I'd love to start another side project, but my current job and other hobbies keep me busy enough as it is.


I've always had things I work on, and I've always been an iconoclast. I call myself an "internet plumber and data sous chef" ("internet plumber" is on my business cards).

I struggle with the notion of this activity being "working on side projects" because I was a consultant for 20 years.

I come from an age where PDPs roamed the Berkely campus and LSD came from the drinking fountains. There was no commercial internet. Software development and uptake was not driven by advertising air wars. There was no GitHub; there was no GPL. Since even then my poorly formed notion was to work horizontally across industries, it was important that I be able to retain and reuse a collection of tools and libraries and I wrote that into contracts as "software tools of the trade"; and one of the key differentiators was that I did work on them for multiple clients, or for my own account.

That was then, this is now.

I went to work for a cybersecurity company and ended up playing a lot with DNS. The first few years were complete chaos, but hella fun! But that changed, and my suggestions weren't listened to. In my opinion, Sand Hill Road has ruined the threat indicator space (omitting the journey for brevity).

I suppose what I'm doing now is 1) illustrating cool or quirky things about the technology and 2) making winners and losers in the DNS / DDI space.

I don't know that someone without the discipline to run their own business (and the wisdom not to if you don't have to, IOW move fast or go far) is going to be able to make money on side projects consistently. I'm not really trying to. So let's talk about the non-monetary rewards.

I meet the other fanatics in this space. When I make winners, they're allies. When I make losers, they provide me with free publicity. I have an awesome rollidex (look it up). <--- these are the true reasons I do it

Does this ever make me money? Indirectly yes I suppose it does. I know what I can do, and other people at the top of their game know what I can do; and I know who's at the top of their game (and oftentimes who's not). People reach out to me about quirky opportunities: I spent last winter hunting medical devices on a network (because DDI).

Would you do anything for money? Would you do anything your heart called you to do? Think about what truly motivates you and why. How does your project align with your motivation?

Make a pitch deck for your project, or for the problem area it addresses (a plea for help). In my case, I always produce working code; so that's what I do. Then publicize it, see what feedback (any kind) you get; be gracious (ok, at least try).

How'd it go? Check back with your motivation compass: is the path from here to the North clear? If not, can you plot a course? Yes? Pivot. Repeat. Just like a business, really. No?
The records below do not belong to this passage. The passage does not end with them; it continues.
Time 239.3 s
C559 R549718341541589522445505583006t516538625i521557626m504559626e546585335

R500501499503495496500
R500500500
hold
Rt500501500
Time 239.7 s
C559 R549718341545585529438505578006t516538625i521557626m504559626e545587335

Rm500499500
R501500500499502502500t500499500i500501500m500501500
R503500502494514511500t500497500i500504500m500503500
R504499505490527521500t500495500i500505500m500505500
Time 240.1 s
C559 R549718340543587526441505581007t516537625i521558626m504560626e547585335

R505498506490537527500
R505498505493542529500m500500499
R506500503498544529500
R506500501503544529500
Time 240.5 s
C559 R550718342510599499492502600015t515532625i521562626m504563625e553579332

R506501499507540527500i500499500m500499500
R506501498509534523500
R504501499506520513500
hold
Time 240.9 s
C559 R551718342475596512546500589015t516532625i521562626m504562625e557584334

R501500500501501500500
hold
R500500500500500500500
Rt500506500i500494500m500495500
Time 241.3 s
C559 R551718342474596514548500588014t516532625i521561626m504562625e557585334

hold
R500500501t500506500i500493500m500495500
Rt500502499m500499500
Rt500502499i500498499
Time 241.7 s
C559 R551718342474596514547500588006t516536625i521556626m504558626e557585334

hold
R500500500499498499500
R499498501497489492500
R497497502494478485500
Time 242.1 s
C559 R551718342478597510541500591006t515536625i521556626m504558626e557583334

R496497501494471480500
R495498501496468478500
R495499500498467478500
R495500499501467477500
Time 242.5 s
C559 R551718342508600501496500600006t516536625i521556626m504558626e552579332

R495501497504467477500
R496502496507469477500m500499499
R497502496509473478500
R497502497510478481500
Move on to something else.

Meta: You're using words like "managing", "discipline", "slacking", "guilt"... and also "relaxing" and "working". But you don't use them in the same paragraph as "money".

1) Above, I made a comment about "move fast or go far": in my experience things oftentimes start out as "move fast" and transition to "go far". Are you a go-it-alone person, or do you find safety in numbers?
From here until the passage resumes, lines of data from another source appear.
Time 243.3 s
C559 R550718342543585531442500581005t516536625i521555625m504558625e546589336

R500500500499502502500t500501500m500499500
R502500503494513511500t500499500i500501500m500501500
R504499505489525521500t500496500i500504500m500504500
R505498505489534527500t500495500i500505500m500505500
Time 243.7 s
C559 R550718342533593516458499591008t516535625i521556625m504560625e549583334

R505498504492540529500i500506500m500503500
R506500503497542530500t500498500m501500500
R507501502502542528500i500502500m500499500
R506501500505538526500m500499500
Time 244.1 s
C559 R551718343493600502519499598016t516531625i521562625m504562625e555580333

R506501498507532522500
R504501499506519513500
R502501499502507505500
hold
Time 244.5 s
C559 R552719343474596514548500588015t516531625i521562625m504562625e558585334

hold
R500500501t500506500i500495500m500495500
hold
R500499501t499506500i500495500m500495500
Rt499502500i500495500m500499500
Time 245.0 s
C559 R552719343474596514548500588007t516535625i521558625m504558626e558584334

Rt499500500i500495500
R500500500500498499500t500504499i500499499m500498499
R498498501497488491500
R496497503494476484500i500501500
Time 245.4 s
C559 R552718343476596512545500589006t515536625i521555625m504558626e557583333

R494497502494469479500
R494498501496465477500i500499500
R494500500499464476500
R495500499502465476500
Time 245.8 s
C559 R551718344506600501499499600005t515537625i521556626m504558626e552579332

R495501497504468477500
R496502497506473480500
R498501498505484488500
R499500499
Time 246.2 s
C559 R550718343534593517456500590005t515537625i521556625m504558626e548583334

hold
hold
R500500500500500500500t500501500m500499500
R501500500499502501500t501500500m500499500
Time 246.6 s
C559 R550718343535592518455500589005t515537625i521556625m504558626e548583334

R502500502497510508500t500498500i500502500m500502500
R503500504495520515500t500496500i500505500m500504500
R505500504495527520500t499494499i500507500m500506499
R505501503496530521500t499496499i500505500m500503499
2) Baseball. Do baseball players make better baseballs because they know how to hit home runs? Is winning the game the result of discipline and training, or is it just something that tends to happen more often when you're part of (or are) a cold-blooded, well-oiled and single-minded machine?
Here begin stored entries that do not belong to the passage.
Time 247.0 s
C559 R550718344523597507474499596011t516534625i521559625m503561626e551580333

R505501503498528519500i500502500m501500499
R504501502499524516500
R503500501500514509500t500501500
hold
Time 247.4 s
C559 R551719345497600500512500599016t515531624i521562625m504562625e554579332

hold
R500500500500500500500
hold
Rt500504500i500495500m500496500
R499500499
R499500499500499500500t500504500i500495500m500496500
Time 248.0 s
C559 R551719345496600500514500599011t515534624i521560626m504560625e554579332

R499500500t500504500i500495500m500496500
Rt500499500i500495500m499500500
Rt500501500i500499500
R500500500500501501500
> I have started assuming that most of the people here have some kind of side project that makes them money.

I haven't paid attention to it, but probably the people who mention "my side projects" aren't regulars, and it's probably a Baader-Meinhof thing for you.

If you want to be methodical (or me, since I'm just guessing with no data), you could go through the top 10k commenters here: https://whaly.io/posts/top-10k-commenters-of-hacker-news-in-... (it was mentioned on HN a few days ago) and see if they wrote "my side project" or something along those lines...


I notice these kinds on comment whenever some people share something with "Shown HN: I made this and it makes revenue" kind of posts. There will be few people there, sharing their experience. That is where the bias started from and I got more curious about it whether it is actually true or not!